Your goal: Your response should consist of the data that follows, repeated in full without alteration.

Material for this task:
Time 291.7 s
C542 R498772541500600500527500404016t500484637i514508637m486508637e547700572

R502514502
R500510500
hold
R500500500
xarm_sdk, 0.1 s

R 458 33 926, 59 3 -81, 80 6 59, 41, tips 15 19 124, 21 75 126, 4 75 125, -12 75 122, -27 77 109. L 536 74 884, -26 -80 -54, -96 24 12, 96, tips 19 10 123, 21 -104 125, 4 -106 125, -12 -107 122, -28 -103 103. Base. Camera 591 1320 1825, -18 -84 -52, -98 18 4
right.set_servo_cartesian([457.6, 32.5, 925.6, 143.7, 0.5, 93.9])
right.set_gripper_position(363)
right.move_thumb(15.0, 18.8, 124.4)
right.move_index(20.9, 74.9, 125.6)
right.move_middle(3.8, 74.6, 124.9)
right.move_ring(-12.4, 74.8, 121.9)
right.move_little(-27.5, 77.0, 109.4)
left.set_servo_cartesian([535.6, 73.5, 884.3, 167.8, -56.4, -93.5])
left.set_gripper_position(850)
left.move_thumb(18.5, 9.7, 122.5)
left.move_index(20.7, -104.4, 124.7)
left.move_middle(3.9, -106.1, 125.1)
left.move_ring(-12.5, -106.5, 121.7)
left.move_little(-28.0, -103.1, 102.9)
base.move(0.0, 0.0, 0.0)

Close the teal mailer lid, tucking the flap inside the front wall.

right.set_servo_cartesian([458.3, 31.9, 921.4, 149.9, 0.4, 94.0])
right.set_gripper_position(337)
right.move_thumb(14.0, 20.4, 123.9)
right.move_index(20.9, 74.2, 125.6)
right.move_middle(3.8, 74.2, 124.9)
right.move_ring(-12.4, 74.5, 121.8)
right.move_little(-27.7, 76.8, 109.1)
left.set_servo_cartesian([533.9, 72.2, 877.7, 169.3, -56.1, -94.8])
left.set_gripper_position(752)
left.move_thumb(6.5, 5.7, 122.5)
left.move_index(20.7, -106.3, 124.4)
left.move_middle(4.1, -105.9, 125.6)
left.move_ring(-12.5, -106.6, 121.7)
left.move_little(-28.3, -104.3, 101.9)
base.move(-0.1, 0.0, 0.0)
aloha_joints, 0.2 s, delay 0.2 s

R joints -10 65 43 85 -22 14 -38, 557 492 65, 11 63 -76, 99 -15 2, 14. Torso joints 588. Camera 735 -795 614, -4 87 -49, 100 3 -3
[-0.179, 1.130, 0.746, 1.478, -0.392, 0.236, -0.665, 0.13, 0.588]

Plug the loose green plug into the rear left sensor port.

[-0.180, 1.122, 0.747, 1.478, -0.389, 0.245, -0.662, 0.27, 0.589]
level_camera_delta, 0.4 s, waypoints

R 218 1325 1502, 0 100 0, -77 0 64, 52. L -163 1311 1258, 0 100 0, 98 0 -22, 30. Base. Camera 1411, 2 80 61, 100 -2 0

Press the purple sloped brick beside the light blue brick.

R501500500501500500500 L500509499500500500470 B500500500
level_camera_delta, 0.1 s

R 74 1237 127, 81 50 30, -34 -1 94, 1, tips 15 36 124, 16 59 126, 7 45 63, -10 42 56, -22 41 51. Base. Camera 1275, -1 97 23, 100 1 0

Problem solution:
Time 291.7 s
C542 R498772541500600500527500404016t500484637i514508637m486508637e547700572

R502514502
R500510500
hold
R500500500
xarm_sdk, 0.1 s

R 458 33 926, 59 3 -81, 80 6 59, 41, tips 15 19 124, 21 75 126, 4 75 125, -12 75 122, -27 77 109. L 536 74 884, -26 -80 -54, -96 24 12, 96, tips 19 10 123, 21 -104 125, 4 -106 125, -12 -107 122, -28 -103 103. Base. Camera 591 1320 1825, -18 -84 -52, -98 18 4
right.set_servo_cartesian([457.6, 32.5, 925.6, 143.7, 0.5, 93.9])
right.set_gripper_position(363)
right.move_thumb(15.0, 18.8, 124.4)
right.move_index(20.9, 74.9, 125.6)
right.move_middle(3.8, 74.6, 124.9)
right.move_ring(-12.4, 74.8, 121.9)
right.move_little(-27.5, 77.0, 109.4)
left.set_servo_cartesian([535.6, 73.5, 884.3, 167.8, -56.4, -93.5])
left.set_gripper_position(850)
left.move_thumb(18.5, 9.7, 122.5)
left.move_index(20.7, -104.4, 124.7)
left.move_middle(3.9, -106.1, 125.1)
left.move_ring(-12.5, -106.5, 121.7)
left.move_little(-28.0, -103.1, 102.9)
base.move(0.0, 0.0, 0.0)

Close the teal mailer lid, tucking the flap inside the front wall.

right.set_servo_cartesian([458.3, 31.9, 921.4, 149.9, 0.4, 94.0])
right.set_gripper_position(337)
right.move_thumb(14.0, 20.4, 123.9)
right.move_index(20.9, 74.2, 125.6)
right.move_middle(3.8, 74.2, 124.9)
right.move_ring(-12.4, 74.5, 121.8)
right.move_little(-27.7, 76.8, 109.1)
left.set_servo_cartesian([533.9, 72.2, 877.7, 169.3, -56.1, -94.8])
left.set_gripper_position(752)
left.move_thumb(6.5, 5.7, 122.5)
left.move_index(20.7, -106.3, 124.4)
left.move_middle(4.1, -105.9, 125.6)
left.move_ring(-12.5, -106.6, 121.7)
left.move_little(-28.3, -104.3, 101.9)
base.move(-0.1, 0.0, 0.0)
aloha_joints, 0.2 s, delay 0.2 s

R joints -10 65 43 85 -22 14 -38, 557 492 65, 11 63 -76, 99 -15 2, 14. Torso joints 588. Camera 735 -795 614, -4 87 -49, 100 3 -3
[-0.179, 1.130, 0.746, 1.478, -0.392, 0.236, -0.665, 0.13, 0.588]

Plug the loose green plug into the rear left sensor port.

[-0.180, 1.122, 0.747, 1.478, -0.389, 0.245, -0.662, 0.27, 0.589]
level_camera_delta, 0.4 s, waypoints

R 218 1325 1502, 0 100 0, -77 0 64, 52. L -163 1311 1258, 0 100 0, 98 0 -22, 30. Base. Camera 1411, 2 80 61, 100 -2 0

Press the purple sloped brick beside the light blue brick.

R501500500501500500500 L500509499500500500470 B500500500
level_camera_delta, 0.1 s

R 74 1237 127, 81 50 30, -34 -1 94, 1, tips 15 36 124, 16 59 126, 7 45 63, -10 42 56, -22 41 51. Base. Camera 1275, -1 97 23, 100 1 0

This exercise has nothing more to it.